Aku mulai menyusuri jalan di depanku sembari memperhatikan benda yang memicu cincin terkutuk ini. tak lama kemudian sebuah cahaya yang sama muncul di sela reruntuhan kayu yang di penuhi lumut dengan kasau yang melintang keluar.

"Sepertinya di sana," batinku.

Jelaga hijau mulai berkumpul di retakan tanah yangku pijak namun jelaga putihlah yang lebih dominan. Dengan cepat aku menyentuh tanah itu dan menggunakan sihir hitamku untuk menghancurkan pijakanku tersebut.

"Aaah! Kenapa terdapat lubang besar di bawah sini?" teriakku yang terjatuh dan terombang-ambing oleh gravitasi.

"Hera! Jangan sampai kau terjatuh!" Perintah Black Pearl membuatku bergidik.

"Pasti dia merasakan sesuatu yang tidak aku rasakan," pikirku.

Dengan cepat aku mengepai dinding tanah yang berada di sampingku dan melunakkan tanah itu agar jariku tidak terluka dan melepas sedikit demi sedikit sihirku agar tubuh kurusku terhenti di dinding tersebut.

"Apa yang terjadi?" tanyaku pada Black Pearl.

"Lihat!" kemudian dia menunjukkan sesuatu yang pernah aku lihat namun pandanganku saat ini benar-benar berbeda dengan sebelumnya.

Tubuhnya yang putih di hiasi corak hitam yang melingkar dengan tubuh yang besar membuat makhluk itu terlihat anggun nan mematikan.

"Apa itu—"

"Benar, dia adalah induk ular putih yang melukaimu."

Sontak tubuhku menggigil dan keringat dingin mulai menyucur hingga tubuhku lemas.

"Hera bertahanlah!
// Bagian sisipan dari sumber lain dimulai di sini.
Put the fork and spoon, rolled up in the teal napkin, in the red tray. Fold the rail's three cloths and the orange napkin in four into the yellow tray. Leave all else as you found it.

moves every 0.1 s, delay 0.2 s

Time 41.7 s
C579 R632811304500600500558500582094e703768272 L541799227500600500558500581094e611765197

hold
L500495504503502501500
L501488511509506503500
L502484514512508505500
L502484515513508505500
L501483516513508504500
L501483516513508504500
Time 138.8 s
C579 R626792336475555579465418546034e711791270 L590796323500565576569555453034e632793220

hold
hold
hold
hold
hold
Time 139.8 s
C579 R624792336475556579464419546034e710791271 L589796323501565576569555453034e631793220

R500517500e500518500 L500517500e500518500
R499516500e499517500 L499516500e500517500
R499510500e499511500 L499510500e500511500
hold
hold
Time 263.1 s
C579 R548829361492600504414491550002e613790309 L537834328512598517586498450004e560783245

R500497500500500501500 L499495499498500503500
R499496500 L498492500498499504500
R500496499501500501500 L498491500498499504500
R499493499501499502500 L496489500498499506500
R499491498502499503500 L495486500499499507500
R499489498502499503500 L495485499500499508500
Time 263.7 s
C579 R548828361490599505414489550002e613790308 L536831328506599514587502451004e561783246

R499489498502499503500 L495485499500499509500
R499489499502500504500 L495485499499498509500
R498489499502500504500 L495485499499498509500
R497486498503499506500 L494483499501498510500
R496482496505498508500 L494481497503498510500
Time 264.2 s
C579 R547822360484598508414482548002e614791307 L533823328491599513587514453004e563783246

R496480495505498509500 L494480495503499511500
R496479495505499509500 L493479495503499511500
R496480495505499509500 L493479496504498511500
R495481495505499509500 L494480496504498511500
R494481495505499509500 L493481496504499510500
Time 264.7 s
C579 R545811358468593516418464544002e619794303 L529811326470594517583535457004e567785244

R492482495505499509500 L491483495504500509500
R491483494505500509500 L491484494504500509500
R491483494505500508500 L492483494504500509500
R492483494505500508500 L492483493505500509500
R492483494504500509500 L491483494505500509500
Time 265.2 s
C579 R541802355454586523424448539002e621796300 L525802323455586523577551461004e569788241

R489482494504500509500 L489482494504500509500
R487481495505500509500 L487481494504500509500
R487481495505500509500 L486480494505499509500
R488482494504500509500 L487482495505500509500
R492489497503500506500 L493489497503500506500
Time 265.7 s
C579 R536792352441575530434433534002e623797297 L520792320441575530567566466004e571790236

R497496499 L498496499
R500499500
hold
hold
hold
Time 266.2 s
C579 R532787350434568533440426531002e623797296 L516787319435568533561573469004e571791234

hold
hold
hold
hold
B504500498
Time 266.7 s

Aku tahu ini mustahil tapi ... kau tahu itu —"

"Yah, aku tahu apa yang harus aku lakukan ... Black Pearl boleh aku menanyakan sesuatu?" aku mencoba terus berinteraksi dengannya agar kesadaranku tidak terlipur.

"Apa semua makhluk sihir memiliki sihir darimu atau saudaramu?" tanyaku.

"Hmm, berat untukku mengatakan tidak tapi itulah yang terjadi."

"Tapi kenapa warna sihir mereka sangat lembut, dari pada sihir manusia?" Aku terus mengulik informasi darinya sembari memperhatikan makhluk mengerikan di bawahku.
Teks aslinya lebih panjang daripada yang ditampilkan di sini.